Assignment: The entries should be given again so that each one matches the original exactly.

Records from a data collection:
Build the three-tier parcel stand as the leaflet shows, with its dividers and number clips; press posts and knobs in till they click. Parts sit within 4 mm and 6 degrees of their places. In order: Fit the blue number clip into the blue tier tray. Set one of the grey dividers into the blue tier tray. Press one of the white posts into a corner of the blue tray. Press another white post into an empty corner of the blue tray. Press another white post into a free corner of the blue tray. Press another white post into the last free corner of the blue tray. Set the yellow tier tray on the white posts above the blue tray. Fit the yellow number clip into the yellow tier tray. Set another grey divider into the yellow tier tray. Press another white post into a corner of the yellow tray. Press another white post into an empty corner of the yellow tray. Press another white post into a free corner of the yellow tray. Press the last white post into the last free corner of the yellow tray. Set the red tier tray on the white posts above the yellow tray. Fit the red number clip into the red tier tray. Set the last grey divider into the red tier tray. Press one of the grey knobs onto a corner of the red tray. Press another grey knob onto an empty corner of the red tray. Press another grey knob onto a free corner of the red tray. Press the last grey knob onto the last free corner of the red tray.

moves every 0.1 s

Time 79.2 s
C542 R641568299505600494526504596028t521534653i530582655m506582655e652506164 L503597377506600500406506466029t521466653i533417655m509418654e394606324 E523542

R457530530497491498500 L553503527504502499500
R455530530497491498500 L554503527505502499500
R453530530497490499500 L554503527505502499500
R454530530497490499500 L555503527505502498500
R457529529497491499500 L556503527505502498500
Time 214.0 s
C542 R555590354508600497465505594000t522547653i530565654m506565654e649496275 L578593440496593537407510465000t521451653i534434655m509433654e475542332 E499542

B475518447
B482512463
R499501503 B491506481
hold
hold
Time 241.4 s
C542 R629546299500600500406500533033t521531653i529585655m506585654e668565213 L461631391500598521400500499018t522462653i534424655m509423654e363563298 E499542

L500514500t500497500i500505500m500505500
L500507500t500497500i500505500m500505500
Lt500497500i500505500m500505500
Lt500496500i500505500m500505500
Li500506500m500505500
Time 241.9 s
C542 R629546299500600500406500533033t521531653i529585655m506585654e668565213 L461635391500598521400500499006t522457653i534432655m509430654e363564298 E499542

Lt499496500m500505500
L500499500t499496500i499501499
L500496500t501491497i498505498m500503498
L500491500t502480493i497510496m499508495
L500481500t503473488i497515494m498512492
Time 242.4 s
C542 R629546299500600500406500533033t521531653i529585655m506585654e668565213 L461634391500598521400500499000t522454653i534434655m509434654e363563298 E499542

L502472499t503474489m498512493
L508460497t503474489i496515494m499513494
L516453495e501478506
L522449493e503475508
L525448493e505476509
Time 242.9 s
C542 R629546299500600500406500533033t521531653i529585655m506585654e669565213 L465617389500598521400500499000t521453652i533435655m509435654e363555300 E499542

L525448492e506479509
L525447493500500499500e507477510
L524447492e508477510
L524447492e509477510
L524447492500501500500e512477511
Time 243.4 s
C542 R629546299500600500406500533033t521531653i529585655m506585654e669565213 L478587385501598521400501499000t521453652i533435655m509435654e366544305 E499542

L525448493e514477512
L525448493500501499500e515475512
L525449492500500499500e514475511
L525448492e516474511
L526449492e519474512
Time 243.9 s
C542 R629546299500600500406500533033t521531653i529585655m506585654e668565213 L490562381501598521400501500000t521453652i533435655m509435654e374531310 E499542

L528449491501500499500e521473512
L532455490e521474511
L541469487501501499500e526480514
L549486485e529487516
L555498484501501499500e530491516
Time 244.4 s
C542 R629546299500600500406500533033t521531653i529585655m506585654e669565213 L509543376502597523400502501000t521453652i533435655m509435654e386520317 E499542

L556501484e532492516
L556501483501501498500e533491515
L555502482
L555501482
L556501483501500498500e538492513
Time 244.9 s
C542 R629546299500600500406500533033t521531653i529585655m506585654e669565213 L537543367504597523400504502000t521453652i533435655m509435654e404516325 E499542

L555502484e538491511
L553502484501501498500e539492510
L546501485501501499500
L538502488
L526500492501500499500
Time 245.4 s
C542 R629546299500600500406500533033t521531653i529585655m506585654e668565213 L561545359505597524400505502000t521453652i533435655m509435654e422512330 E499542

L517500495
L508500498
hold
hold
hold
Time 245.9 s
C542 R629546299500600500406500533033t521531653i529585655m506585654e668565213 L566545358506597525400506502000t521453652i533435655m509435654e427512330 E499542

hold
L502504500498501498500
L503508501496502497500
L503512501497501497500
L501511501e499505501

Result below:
Build the three-tier parcel stand as the leaflet shows, with its dividers and number clips; press posts and knobs in till they click. Parts sit within 4 mm and 6 degrees of their places. In order: Fit the blue number clip into the blue tier tray. Set one of the grey dividers into the blue tier tray. Press one of the white posts into a corner of the blue tray. Press another white post into an empty corner of the blue tray. Press another white post into a free corner of the blue tray. Press another white post into the last free corner of the blue tray. Set the yellow tier tray on the white posts above the blue tray. Fit the yellow number clip into the yellow tier tray. Set another grey divider into the yellow tier tray. Press another white post into a corner of the yellow tray. Press another white post into an empty corner of the yellow tray. Press another white post into a free corner of the yellow tray. Press the last white post into the last free corner of the yellow tray. Set the red tier tray on the white posts above the yellow tray. Fit the red number clip into the red tier tray. Set the last grey divider into the red tier tray. Press one of the grey knobs onto a corner of the red tray. Press another grey knob onto an empty corner of the red tray. Press another grey knob onto a free corner of the red tray. Press the last grey knob onto the last free corner of the red tray.

moves every 0.1 s

Time 79.2 s
C542 R641568299505600494526504596028t521534653i530582655m506582655e652506164 L503597377506600500406506466029t521466653i533417655m509418654e394606324 E523542

R457530530497491498500 L553503527504502499500
R455530530497491498500 L554503527505502499500
R453530530497490499500 L554503527505502499500
R454530530497490499500 L555503527505502498500
R457529529497491499500 L556503527505502498500
Time 214.0 s
C542 R555590354508600497465505594000t522547653i530565654m506565654e649496275 L578593440496593537407510465000t521451653i534434655m509433654e475542332 E499542

B475518447
B482512463
R499501503 B491506481
hold
hold
Time 241.4 s
C542 R629546299500600500406500533033t521531653i529585655m506585654e668565213 L461631391500598521400500499018t522462653i534424655m509423654e363563298 E499542

L500514500t500497500i500505500m500505500
L500507500t500497500i500505500m500505500
Lt500497500i500505500m500505500
Lt500496500i500505500m500505500
Li500506500m500505500
Time 241.9 s
C542 R629546299500600500406500533033t521531653i529585655m506585654e668565213 L461635391500598521400500499006t522457653i534432655m509430654e363564298 E499542

Lt499496500m500505500
L500499500t499496500i499501499
L500496500t501491497i498505498m500503498
L500491500t502480493i497510496m499508495
L500481500t503473488i497515494m498512492
Time 242.4 s
C542 R629546299500600500406500533033t521531653i529585655m506585654e668565213 L461634391500598521400500499000t522454653i534434655m509434654e363563298 E499542

L502472499t503474489m498512493
L508460497t503474489i496515494m499513494
L516453495e501478506
L522449493e503475508
L525448493e505476509
Time 242.9 s
C542 R629546299500600500406500533033t521531653i529585655m506585654e669565213 L465617389500598521400500499000t521453652i533435655m509435654e363555300 E499542

L525448492e506479509
L525447493500500499500e507477510
L524447492e508477510
L524447492e509477510
L524447492500501500500e512477511
Time 243.4 s
C542 R629546299500600500406500533033t521531653i529585655m506585654e669565213 L478587385501598521400501499000t521453652i533435655m509435654e366544305 E499542

L525448493e514477512
L525448493500501499500e515475512
L525449492500500499500e514475511
L525448492e516474511
L526449492e519474512
Time 243.9 s
C542 R629546299500600500406500533033t521531653i529585655m506585654e668565213 L490562381501598521400501500000t521453652i533435655m509435654e374531310 E499542

L528449491501500499500e521473512
L532455490e521474511
L541469487501501499500e526480514
L549486485e529487516
L555498484501501499500e530491516
Time 244.4 s
C542 R629546299500600500406500533033t521531653i529585655m506585654e669565213 L509543376502597523400502501000t521453652i533435655m509435654e386520317 E499542

L556501484e532492516
L556501483501501498500e533491515
L555502482
L555501482
L556501483501500498500e538492513
Time 244.9 s
C542 R629546299500600500406500533033t521531653i529585655m506585654e669565213 L537543367504597523400504502000t521453652i533435655m509435654e404516325 E499542

L555502484e538491511
L553502484501501498500e539492510
L546501485501501499500
L538502488
L526500492501500499500
Time 245.4 s
C542 R629546299500600500406500533033t521531653i529585655m506585654e668565213 L561545359505597524400505502000t521453652i533435655m509435654e422512330 E499542

L517500495
L508500498
hold
hold
hold
Time 245.9 s
C542 R629546299500600500406500533033t521531653i529585655m506585654e668565213 L566545358506597525400506502000t521453652i533435655m509435654e427512330 E499542

hold
L502504500498501498500
L503508501496502497500
L503512501497501497500
L501511501e499505501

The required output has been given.